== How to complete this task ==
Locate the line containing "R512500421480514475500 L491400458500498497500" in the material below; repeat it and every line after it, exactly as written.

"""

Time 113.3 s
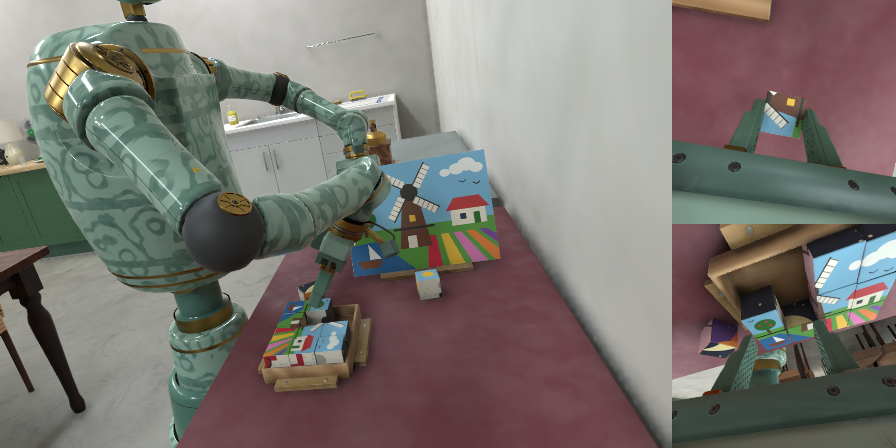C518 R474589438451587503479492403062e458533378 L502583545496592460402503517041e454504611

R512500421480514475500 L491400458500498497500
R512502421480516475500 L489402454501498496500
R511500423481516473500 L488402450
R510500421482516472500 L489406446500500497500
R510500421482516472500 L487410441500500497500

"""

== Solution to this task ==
R512500421480514475500 L491400458500498497500
R512502421480516475500 L489402454501498496500
R511500423481516473500 L488402450
R510500421482516472500 L489406446500500497500
R510500421482516472500 L487410441500500497500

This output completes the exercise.